Sejarah Kota Biak, Legenda, Mitos, dan Fakta Menariknya

Artikel yang membahas seputar sejarah hingga topik sosial lainnya.
·waktu baca 3 menit
Tulisan dari Sejarah dan Sosial tidak mewakili pandangan dari redaksi kumparan

Sejarah Kota Biak merupakan bagian penting dari perjalanan panjang perkembangan kota ini sebagai pusat budaya dan perdagangan di Papua. Selain itu, Biak juga dikenal dengan kekayaan budaya dan tradisi yang masih lestari hingga saat ini.
Kota Biak memiliki akar sejarah yang kuat, terutama dalam perannya selama Perang Dunia II, ketika menjadi lokasi strategis bagi sekutu.
Mengutip situs papua.bpk.go.id, Kabupaten Biak Numfor merupakan salah satu kabupaten di Provinsi Papua yang menjadi saksi sejarah masa Perang Dunia II, yakni Biak pernah digunakan sebagai markas pertahanan pasukan sekutu.
Sejarah Kota Biak
Kota Biak, terletak di Pulau Biak dalam Kabupaten Biak Numfor, Provinsi Papua, Indonesia, memiliki sejarah yang kaya dan beragam, dipenuhi dengan legenda, mitos, serta fakta menarik yang menjadikannya unik. Berikut adalah sejarah Kota Biak.
Sejarah Biak bermula dari kedatangan penjelajah Eropa pada abad ke-17. Pada tahun 1616, penjelajah Belanda Jacob Le Maire dan Willem Cornelisz Schouten melintasi kepulauan ini dan menamakannya Schouten Eilanden.
Kontak awal ini menandai dimulainya interaksi antara penduduk asli Biak dengan dunia luar.
Pada masa Perang Dunia II, Biak menjadi lokasi strategis dan saksi pertempuran sengit antara pasukan Sekutu dan Jepang.
Pulau ini dijadikan basis pertahanan oleh Jepang hingga akhirnya direbut oleh Sekutu.
Salah satu peninggalan bersejarah dari masa ini adalah Bandara Frans Kaisiepo, yang dulunya merupakan landasan pacu yang dibangun oleh Sekutu dan kini berfungsi sebagai bandara internasional.
Legenda dan Mitos
Masyarakat Biak kaya akan cerita rakyat yang diwariskan secara turun-temurun. Salah satu legenda yang terkenal adalah tentang Korben, seekor ular naga besar dengan tubuh bersisik hijau dan berkaki empat.

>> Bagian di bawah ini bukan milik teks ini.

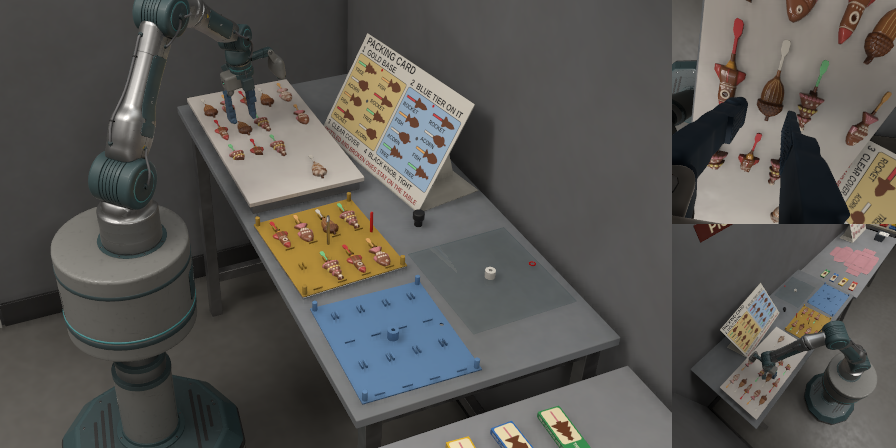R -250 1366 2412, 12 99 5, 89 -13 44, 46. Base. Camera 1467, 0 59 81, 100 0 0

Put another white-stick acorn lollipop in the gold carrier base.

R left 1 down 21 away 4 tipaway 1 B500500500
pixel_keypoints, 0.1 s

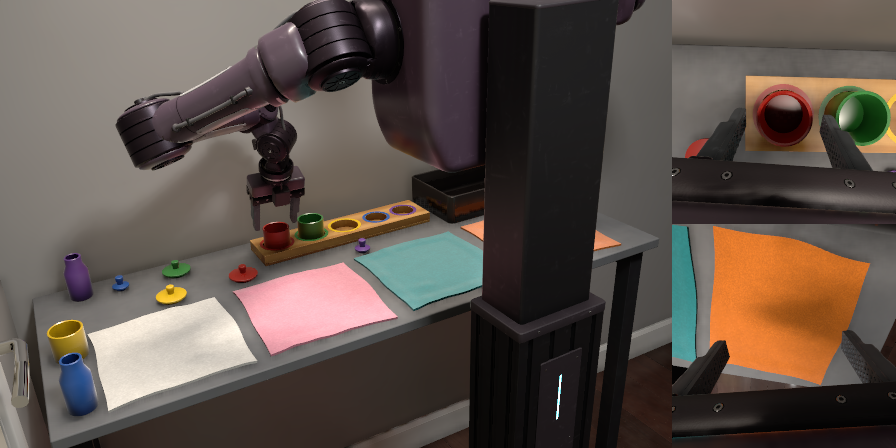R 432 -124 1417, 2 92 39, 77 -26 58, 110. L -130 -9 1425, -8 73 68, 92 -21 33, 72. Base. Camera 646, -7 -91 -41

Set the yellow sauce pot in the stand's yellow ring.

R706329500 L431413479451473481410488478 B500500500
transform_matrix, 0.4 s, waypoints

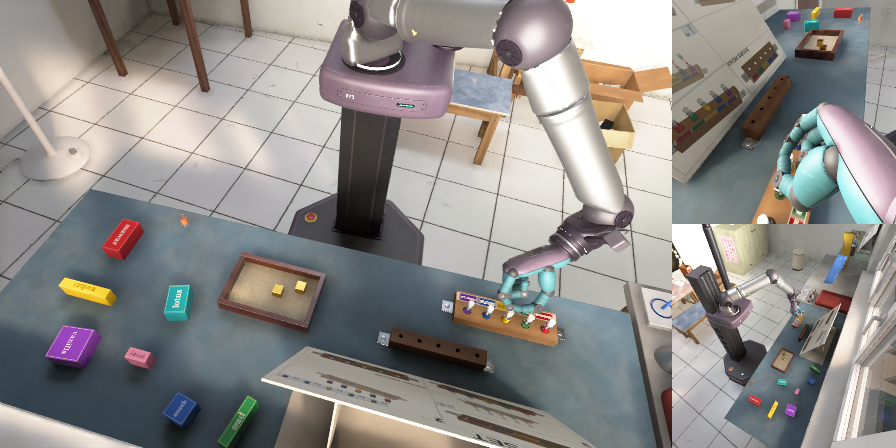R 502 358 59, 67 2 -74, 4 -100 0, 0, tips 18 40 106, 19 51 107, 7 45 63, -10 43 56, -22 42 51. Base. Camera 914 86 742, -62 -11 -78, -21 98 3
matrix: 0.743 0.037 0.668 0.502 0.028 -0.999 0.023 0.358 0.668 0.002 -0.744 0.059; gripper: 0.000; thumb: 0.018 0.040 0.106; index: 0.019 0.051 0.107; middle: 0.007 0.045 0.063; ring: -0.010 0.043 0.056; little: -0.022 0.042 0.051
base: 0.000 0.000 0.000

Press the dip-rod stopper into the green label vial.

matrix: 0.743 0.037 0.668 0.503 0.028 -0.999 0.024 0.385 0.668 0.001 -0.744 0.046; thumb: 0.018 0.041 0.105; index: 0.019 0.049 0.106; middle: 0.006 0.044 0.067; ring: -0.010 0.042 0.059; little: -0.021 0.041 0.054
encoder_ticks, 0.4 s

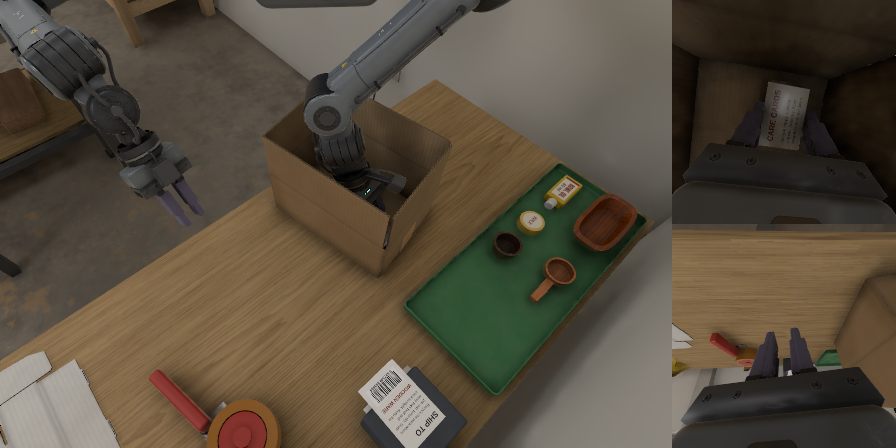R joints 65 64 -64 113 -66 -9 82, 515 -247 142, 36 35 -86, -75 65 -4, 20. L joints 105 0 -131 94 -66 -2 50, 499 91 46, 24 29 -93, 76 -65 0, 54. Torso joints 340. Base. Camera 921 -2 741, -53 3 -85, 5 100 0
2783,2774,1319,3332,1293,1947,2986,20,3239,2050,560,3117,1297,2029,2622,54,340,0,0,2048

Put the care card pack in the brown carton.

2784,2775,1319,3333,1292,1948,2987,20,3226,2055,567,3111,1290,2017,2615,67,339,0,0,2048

Menurut kepercayaan setempat, kemunculan Korben membawa pertanda buruk, dan kisahnya telah menjadi bagian integral dari budaya lisan masyarakat Biak.
Fakta Menarik
Kota Biak merupakan salah satu wilayah strategis di Papua yang kaya akan keindahan alam serta nilai sejarah. Berikut adalah fakta menarik Kota Biak:
1. Keanekaragaman Hayati
Pulau Biak dikelilingi oleh terumbu karang dan atol yang kaya akan keanekaragaman hayati, menjadikannya destinasi menarik bagi para penyelam dan peneliti biologi laut.
2. Budaya Maritim
Suku Biak dikenal sebagai pelaut ulung. Sejak abad ke-15, masyarakatnya telah menjelajahi lautan hingga ke Kepulauan Maluku dan pesisir utara Papua, menunjukkan keterampilan navigasi dan adaptasi maritim yang luar biasa.

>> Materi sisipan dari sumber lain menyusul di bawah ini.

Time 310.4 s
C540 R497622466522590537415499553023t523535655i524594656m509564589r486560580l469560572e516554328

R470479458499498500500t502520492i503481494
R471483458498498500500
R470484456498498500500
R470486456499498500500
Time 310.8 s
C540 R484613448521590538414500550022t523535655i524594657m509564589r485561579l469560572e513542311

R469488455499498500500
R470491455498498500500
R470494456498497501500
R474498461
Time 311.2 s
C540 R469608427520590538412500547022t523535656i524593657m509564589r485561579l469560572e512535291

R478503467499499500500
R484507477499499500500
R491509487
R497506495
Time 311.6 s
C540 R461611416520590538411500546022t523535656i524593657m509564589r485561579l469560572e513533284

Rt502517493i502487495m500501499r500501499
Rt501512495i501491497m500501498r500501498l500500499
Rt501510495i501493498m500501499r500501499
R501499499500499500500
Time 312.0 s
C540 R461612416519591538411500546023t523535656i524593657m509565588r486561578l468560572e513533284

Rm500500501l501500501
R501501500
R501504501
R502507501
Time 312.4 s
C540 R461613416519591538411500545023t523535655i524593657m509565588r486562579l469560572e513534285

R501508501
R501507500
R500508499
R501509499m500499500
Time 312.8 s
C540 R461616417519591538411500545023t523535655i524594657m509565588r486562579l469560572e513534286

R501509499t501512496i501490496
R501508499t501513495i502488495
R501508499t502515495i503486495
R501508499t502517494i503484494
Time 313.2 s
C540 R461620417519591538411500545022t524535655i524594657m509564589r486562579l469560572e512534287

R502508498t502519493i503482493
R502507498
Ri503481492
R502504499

3. Warisan Perang Dunia II
Selain Bandara Frans Kaisiepo, terdapat berbagai situs bersejarah lainnya seperti Gua Jepang di Biak, yang menjadi saksi bisu peristiwa-peristiwa penting selama Perang Dunia II.
Kota Biak, dengan perpaduan sejarah, legenda, dan keindahan alamnya, menawarkan perspektif unik tentang kekayaan budaya dan sejarah Papua yang patut untuk dieksplorasi lebih lanjut.
Sejarah Kota Biak tidak hanya mencerminkan perjalanan waktu, tetapi juga menjadi bukti bagaimana kota ini terus bertahan dan berkembang. (Fikah)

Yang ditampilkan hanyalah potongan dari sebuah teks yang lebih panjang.